Perceptual Reward Functions [paper]
Ashley D. Edwards, Charles L. Isbell, Atsuo Takanishi

Reinforcement learning problems are often described through rewards that indicate if an agent has completed some task. This specification can yield desirable behavior, however many problems are difficult to specify in this manner, as one often needs to know the proper configuration for the agent. When humans are learning to solve tasks, we often learn from visual instructions composed of images or videos. Such representations motivate our development of Perceptual Reward Functions, which provide a mechanism for creating visual task descriptions. We show that this approach allows an agent to learn from rewards that are based on raw pixels rather than internal parameters.

This work was accepted into a 2016 IJCAI workshop, Deep Reinforcement Learning: Frontiers and Challenges.

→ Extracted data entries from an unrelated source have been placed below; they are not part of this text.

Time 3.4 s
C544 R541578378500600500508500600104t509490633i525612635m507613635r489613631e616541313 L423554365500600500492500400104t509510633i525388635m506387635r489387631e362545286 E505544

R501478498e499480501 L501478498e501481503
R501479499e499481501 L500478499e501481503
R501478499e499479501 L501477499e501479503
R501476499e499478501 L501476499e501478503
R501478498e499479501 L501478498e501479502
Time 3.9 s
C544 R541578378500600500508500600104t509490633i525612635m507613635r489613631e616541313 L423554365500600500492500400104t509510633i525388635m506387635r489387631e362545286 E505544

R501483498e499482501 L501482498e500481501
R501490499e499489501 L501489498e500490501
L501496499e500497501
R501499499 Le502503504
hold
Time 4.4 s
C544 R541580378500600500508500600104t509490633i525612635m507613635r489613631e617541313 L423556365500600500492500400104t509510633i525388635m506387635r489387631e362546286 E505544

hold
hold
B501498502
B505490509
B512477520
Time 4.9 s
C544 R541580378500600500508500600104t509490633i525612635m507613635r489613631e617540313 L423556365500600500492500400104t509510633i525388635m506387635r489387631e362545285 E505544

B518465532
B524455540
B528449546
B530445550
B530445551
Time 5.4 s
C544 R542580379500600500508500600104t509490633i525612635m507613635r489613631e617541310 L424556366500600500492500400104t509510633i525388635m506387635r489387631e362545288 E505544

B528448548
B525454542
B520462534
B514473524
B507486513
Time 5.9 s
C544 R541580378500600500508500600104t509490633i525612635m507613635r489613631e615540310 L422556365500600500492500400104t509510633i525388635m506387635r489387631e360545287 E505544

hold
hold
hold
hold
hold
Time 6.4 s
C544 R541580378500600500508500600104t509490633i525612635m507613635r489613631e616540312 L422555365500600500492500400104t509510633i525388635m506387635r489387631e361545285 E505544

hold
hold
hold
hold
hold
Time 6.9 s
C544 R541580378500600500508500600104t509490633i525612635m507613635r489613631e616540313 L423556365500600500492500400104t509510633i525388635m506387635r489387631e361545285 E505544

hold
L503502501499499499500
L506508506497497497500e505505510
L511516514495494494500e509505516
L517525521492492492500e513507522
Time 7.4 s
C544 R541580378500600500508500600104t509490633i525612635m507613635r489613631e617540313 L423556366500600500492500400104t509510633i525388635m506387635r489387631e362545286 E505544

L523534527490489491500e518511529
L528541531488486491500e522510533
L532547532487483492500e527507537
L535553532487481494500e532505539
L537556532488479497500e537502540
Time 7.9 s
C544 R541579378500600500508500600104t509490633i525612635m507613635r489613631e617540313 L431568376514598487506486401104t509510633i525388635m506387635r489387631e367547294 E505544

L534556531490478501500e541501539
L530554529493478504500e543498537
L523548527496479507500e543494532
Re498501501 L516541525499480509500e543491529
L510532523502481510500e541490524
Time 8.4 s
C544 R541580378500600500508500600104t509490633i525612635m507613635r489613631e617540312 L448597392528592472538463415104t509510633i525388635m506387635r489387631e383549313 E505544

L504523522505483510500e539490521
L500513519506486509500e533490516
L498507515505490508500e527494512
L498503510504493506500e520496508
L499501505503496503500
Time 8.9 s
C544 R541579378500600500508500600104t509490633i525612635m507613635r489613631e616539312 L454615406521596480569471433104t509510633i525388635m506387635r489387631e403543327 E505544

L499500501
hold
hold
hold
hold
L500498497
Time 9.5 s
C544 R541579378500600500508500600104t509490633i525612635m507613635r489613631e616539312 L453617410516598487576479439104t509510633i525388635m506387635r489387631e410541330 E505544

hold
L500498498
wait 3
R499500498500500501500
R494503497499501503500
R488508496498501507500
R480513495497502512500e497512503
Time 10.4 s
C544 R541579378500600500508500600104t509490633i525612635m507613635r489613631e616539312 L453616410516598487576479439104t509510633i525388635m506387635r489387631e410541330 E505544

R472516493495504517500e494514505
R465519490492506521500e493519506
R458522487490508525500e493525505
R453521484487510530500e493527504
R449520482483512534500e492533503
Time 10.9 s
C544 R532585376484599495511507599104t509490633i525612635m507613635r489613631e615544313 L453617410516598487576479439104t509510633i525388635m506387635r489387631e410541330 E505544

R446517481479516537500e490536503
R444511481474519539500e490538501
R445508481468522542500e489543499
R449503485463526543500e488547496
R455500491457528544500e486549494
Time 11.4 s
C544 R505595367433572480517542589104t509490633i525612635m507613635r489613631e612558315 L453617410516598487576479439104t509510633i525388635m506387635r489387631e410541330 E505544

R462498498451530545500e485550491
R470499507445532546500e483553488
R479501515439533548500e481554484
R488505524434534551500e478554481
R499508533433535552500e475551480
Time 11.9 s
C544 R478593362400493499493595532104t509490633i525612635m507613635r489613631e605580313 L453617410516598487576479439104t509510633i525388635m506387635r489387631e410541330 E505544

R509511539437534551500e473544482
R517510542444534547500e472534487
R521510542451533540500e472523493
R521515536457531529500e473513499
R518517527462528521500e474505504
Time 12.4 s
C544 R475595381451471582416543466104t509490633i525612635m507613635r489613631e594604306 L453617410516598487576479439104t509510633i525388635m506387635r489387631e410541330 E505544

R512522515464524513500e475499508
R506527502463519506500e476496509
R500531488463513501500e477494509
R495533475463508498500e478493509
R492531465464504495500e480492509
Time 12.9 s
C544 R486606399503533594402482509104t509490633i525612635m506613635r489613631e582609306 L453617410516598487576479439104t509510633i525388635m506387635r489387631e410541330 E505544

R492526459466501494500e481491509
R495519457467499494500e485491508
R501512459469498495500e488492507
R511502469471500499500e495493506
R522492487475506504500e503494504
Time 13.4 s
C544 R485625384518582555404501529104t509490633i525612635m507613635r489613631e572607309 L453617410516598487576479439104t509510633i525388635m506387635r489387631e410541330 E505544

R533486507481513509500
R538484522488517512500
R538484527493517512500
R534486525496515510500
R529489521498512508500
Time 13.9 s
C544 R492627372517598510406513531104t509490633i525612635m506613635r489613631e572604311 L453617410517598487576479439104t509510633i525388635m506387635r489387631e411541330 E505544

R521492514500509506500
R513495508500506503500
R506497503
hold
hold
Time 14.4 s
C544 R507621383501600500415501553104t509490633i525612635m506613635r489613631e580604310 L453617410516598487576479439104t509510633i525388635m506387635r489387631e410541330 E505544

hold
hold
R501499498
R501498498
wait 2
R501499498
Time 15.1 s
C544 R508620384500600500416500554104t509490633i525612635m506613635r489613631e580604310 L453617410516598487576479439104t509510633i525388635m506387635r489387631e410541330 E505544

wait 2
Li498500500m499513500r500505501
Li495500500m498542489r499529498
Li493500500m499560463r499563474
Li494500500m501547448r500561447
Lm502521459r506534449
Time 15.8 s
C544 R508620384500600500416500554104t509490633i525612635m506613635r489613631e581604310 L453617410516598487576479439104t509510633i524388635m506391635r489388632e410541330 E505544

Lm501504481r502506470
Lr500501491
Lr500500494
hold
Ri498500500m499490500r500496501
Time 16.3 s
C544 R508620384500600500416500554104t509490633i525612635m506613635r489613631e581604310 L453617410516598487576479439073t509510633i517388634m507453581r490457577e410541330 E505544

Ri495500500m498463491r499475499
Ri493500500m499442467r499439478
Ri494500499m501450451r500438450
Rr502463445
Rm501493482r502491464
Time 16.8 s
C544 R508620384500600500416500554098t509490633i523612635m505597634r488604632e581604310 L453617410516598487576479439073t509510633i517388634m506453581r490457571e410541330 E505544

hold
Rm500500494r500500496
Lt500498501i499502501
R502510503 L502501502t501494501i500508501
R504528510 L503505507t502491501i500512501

Expressing Tasks Robustly via Multiple Discount Factors [paper]
Ashley D. Edwards, Michael L. Littman, Charles L. Isbell

Reward engineering is the problem of expressing a target task for an agent in the form of rewards for a Markov decision process. To be useful for learning, it is important that these encodings be robust to structural changes in the underlying domain; that is, the specification remain unchanged for any domain in some target class. We identify problems that are difficult to express robustly via the standard model of discounted rewards. In response, we examine the idea of decomposing a reward function into separate components, each with its own discount factor. We describe a method for finding robust parameters through the concept of task engineering, which additionally modifies the discount factors. We present a method for optimizing behavior in this setting and show that it could provide a more robust language than standard approaches.

This work was accepted into RLDM 2015.